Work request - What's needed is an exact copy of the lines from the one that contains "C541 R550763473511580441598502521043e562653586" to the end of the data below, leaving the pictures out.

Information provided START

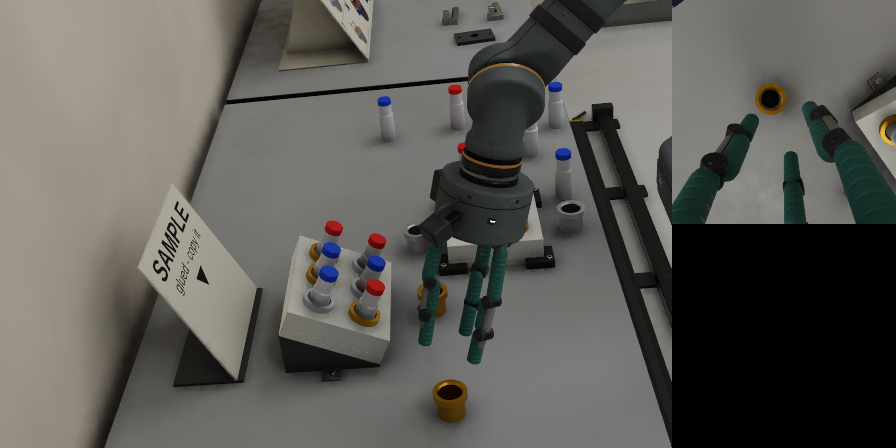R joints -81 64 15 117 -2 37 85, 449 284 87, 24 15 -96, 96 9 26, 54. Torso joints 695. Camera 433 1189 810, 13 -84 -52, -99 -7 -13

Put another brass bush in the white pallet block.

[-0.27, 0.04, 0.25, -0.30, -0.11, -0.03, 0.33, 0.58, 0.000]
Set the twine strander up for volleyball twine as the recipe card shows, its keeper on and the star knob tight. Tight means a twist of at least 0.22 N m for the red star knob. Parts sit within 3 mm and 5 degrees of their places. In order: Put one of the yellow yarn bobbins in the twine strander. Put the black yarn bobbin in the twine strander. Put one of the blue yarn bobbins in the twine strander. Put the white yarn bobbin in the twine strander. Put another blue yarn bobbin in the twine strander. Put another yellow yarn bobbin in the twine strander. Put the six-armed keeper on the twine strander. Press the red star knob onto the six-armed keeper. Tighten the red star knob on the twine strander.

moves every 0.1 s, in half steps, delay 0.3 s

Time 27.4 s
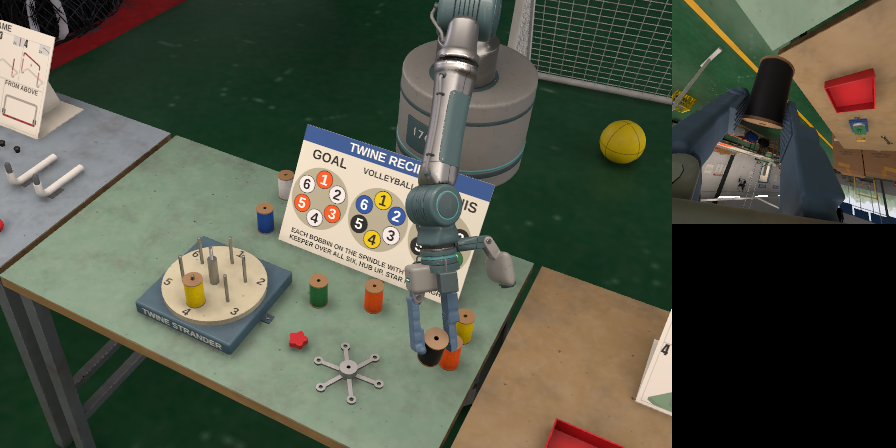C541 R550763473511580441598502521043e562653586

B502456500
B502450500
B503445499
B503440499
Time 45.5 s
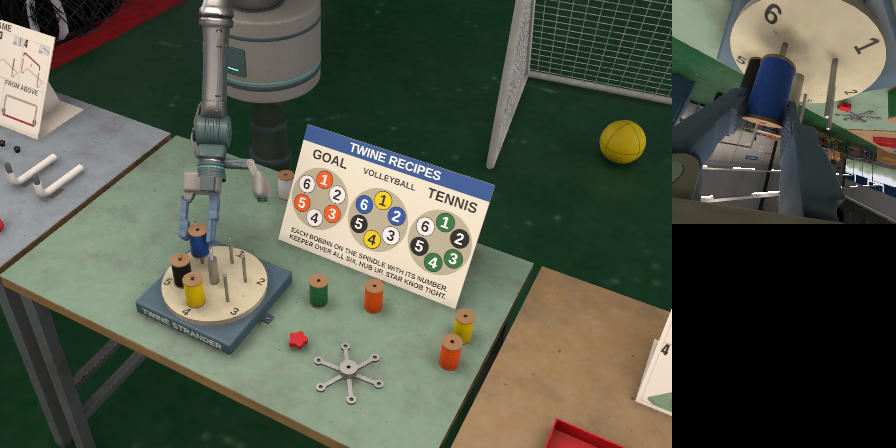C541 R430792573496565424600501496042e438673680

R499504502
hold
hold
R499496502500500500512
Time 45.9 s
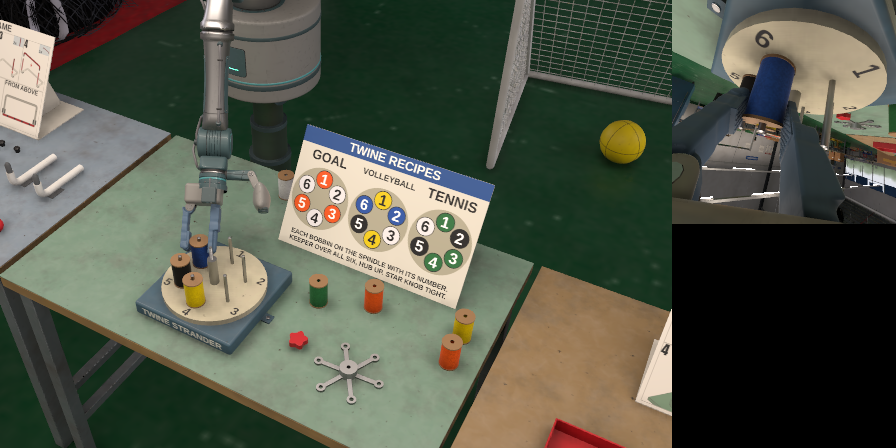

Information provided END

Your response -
C541 R550763473511580441598502521043e562653586

B502456500
B502450500
B503445499
B503440499
Time 45.5 s
C541 R430792573496565424600501496042e438673680

R499504502
hold
hold
R499496502500500500512
Time 45.9 s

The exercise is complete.